Europe’s largest manufacturer of electrical cables and wires Leoni AG has seen its shares fall by between 5-7% after reporting that a Business Email Scam (BEC) involving a CFO caused the company to lose $44.7 million overnight.
The incident occurred on Friday, August 12, and the company announced it publicly on August 16.
The meticulous details in the scam show that attackers scouted the firm in advance. The scam took place at Leoni’s factory in the city of Bistrita, in northern Romania.
According to Romanian authorities, a young woman working as CFO at Leoni’s Bistrita factory was the target of the scam. She received an email spoofed to look like it came from one of the company’s top German executives.

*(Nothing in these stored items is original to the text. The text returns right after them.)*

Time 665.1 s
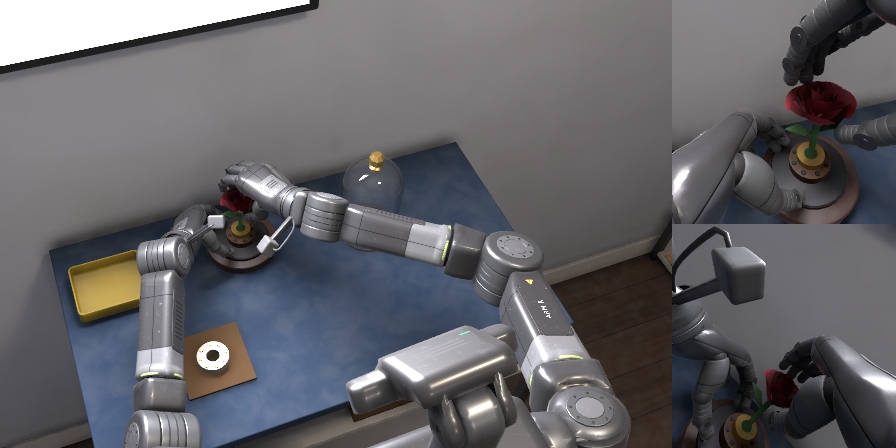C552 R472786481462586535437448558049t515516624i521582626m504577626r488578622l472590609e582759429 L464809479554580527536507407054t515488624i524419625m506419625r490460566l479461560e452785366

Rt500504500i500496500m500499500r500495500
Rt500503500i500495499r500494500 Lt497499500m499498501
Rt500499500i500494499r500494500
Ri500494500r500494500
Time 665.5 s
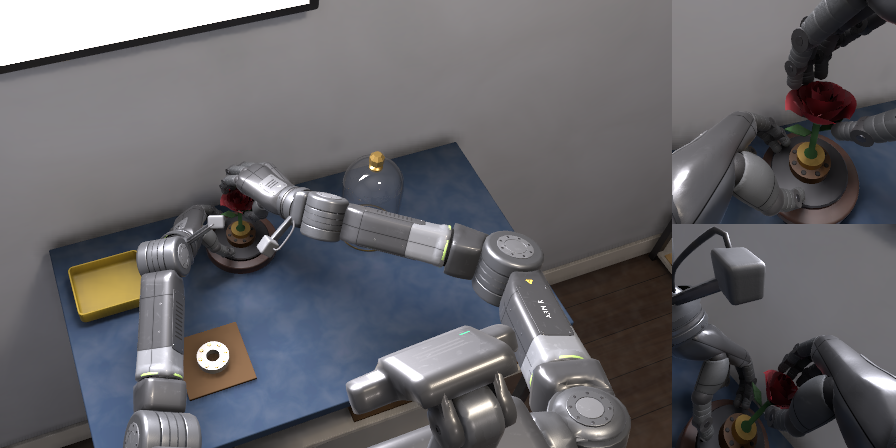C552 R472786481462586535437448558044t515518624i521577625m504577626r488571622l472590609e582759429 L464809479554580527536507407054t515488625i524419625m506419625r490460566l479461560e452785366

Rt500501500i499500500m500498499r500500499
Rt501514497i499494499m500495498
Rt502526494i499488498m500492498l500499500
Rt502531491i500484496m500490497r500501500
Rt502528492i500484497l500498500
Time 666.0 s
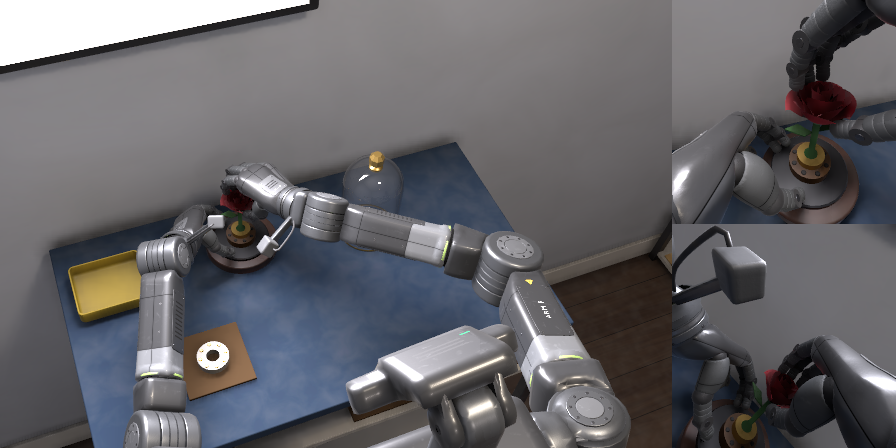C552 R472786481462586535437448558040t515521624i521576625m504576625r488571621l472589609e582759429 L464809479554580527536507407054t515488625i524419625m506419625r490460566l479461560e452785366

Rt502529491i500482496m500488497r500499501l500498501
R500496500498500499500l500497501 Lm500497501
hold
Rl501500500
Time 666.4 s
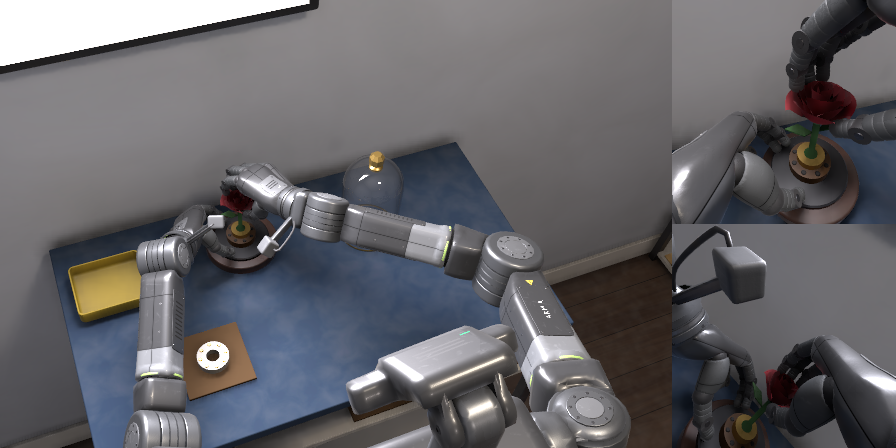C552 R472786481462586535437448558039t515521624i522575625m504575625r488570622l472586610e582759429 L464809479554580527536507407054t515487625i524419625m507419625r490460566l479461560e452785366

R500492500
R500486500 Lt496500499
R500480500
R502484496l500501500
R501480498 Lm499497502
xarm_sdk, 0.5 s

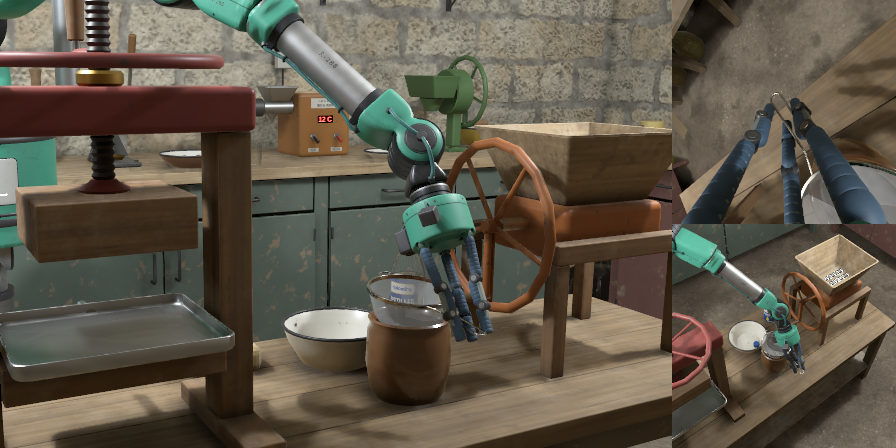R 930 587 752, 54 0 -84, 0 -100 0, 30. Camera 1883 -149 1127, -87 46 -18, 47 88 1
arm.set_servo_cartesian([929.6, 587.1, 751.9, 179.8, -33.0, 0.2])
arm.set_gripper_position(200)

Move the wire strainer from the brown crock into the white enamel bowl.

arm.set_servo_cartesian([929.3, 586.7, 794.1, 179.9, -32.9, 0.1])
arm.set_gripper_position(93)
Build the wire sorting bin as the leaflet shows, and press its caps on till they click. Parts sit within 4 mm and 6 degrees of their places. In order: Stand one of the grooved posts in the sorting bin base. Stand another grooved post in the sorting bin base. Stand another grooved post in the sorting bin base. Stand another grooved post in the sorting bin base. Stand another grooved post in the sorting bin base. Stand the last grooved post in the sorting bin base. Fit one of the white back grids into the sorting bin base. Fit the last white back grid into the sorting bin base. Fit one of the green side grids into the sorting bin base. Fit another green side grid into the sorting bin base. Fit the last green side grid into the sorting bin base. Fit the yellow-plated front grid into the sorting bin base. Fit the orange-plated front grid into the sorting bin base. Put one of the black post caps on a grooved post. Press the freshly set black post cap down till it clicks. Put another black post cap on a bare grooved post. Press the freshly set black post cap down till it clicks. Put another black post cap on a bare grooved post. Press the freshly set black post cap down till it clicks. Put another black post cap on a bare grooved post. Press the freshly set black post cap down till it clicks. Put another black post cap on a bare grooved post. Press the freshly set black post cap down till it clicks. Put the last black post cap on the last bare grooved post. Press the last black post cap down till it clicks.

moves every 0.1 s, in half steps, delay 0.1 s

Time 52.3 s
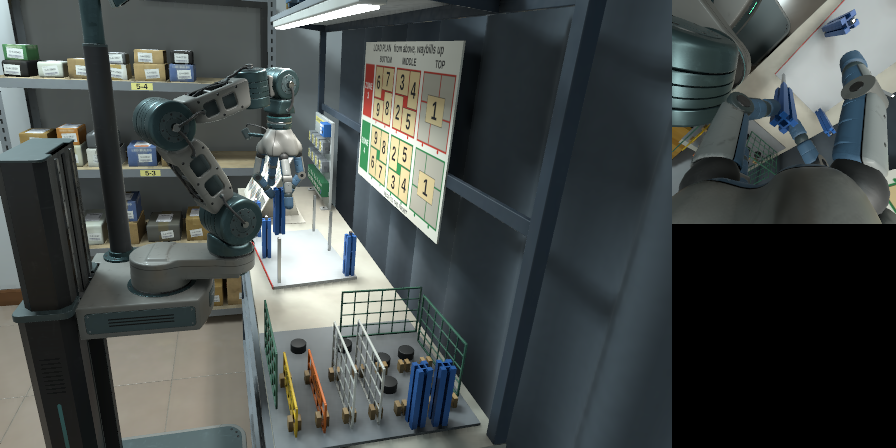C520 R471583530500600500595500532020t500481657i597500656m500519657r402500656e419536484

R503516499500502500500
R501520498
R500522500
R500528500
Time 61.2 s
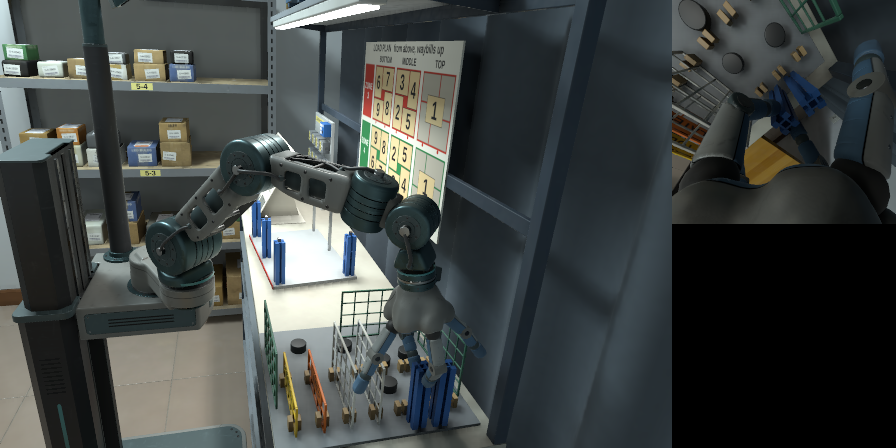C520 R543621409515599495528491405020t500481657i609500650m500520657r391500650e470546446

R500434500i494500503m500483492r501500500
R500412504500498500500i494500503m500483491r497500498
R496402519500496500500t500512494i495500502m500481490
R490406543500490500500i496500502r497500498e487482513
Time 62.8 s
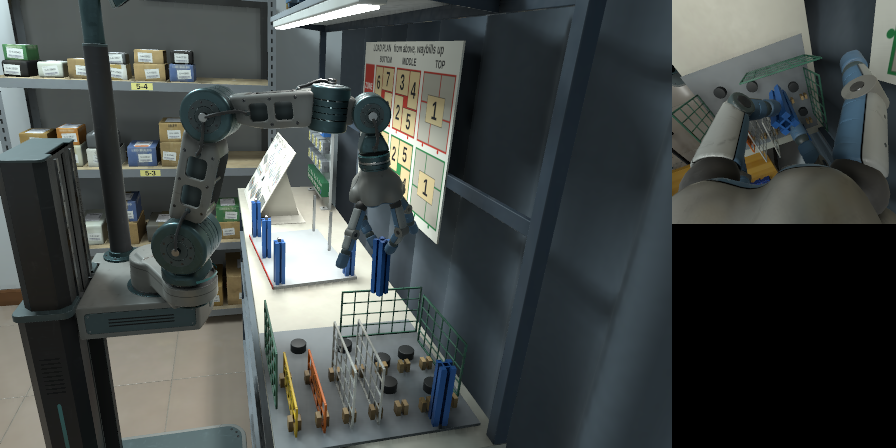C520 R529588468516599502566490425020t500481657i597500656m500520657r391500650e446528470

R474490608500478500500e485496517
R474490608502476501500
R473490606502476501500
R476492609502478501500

The email was crafted in such a way to take into account Leoni’s internal procedures for approving and transferring funds, investigators say. Leoni has four factories in Romania, and the Bistrita branch is the only one authorized to make money transfers.
The company said management board has launched an investigation into the events and is currently assessing claims for damages and insurance claims.
Leoni AG is Europe’s biggest manufacturer of wires and electrical cables and the fourth-largest vendor in the world.
In June, the FBI warned about the alarming rate of BECs, calling it “a sophisticated scam targeting businesses working with foreign suppliers and/or businesses that regularly perform wire transfer payments.”
The scam is carried out by compromising legitimate business e-mail accounts through social engineering or computer intrusion techniques to conduct unauthorized transfers of funds.
As in the Leoni case, most victims report using wire transfers as a common method of transferring funds for business purposes.
Since January 2015, there has been a 1,300% increase in identified exposed losses, the FBI said, with a combined dollar loss of $1,053,849,635 reported to the Internet Crime Complaint Center (IC3) between October 2013 and May 2016.